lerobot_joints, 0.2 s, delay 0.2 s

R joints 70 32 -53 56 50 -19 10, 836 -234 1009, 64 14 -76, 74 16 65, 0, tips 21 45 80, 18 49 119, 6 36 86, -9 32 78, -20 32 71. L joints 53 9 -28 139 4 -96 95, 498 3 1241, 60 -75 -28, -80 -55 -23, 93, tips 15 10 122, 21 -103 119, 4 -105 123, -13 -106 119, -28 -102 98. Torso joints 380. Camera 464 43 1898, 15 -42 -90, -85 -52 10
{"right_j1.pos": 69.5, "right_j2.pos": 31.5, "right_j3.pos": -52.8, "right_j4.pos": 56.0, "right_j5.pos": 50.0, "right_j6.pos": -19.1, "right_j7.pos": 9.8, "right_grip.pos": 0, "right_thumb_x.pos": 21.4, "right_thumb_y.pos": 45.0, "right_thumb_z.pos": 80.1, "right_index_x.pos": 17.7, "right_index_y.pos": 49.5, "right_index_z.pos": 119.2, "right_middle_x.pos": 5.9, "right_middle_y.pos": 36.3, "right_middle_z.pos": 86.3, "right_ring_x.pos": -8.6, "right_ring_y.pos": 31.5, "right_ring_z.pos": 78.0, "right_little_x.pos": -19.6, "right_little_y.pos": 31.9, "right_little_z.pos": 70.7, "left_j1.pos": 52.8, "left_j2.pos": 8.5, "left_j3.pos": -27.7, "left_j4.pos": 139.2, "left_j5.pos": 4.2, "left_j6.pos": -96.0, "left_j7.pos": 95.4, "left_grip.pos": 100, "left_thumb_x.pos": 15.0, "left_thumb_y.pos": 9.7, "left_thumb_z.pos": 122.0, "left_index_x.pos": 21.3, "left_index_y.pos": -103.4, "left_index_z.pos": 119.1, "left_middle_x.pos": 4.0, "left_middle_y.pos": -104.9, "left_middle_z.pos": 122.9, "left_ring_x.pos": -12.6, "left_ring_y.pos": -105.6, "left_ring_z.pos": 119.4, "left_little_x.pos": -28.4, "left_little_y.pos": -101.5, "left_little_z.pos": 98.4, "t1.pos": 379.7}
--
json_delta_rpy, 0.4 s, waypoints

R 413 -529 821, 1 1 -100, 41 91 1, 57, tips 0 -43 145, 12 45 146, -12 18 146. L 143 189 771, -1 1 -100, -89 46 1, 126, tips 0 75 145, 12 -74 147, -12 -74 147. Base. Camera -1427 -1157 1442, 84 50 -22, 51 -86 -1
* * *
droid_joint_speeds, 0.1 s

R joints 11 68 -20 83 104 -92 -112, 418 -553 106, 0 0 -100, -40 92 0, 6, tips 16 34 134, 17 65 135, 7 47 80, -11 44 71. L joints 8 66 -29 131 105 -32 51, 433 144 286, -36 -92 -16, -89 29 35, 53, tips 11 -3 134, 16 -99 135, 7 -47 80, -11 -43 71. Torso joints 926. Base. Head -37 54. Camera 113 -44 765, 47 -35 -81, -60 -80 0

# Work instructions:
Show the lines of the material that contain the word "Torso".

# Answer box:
R joints 70 32 -53 56 50 -19 10, 836 -234 1009, 64 14 -76, 74 16 65, 0, tips 21 45 80, 18 49 119, 6 36 86, -9 32 78, -20 32 71. L joints 53 9 -28 139 4 -96 95, 498 3 1241, 60 -75 -28, -80 -55 -23, 93, tips 15 10 122, 21 -103 119, 4 -105 123, -13 -106 119, -28 -102 98. Torso joints 380. Camera 464 43 1898, 15 -42 -90, -85 -52 10
R joints 11 68 -20 83 104 -92 -112, 418 -553 106, 0 0 -100, -40 92 0, 6, tips 16 34 134, 17 65 135, 7 47 80, -11 44 71. L joints 8 66 -29 131 105 -32 51, 433 144 286, -36 -92 -16, -89 29 35, 53, tips 11 -3 134, 16 -99 135, 7 -47 80, -11 -43 71. Torso joints 926. Base. Head -37 54. Camera 113 -44 765, 47 -35 -81, -60 -80 0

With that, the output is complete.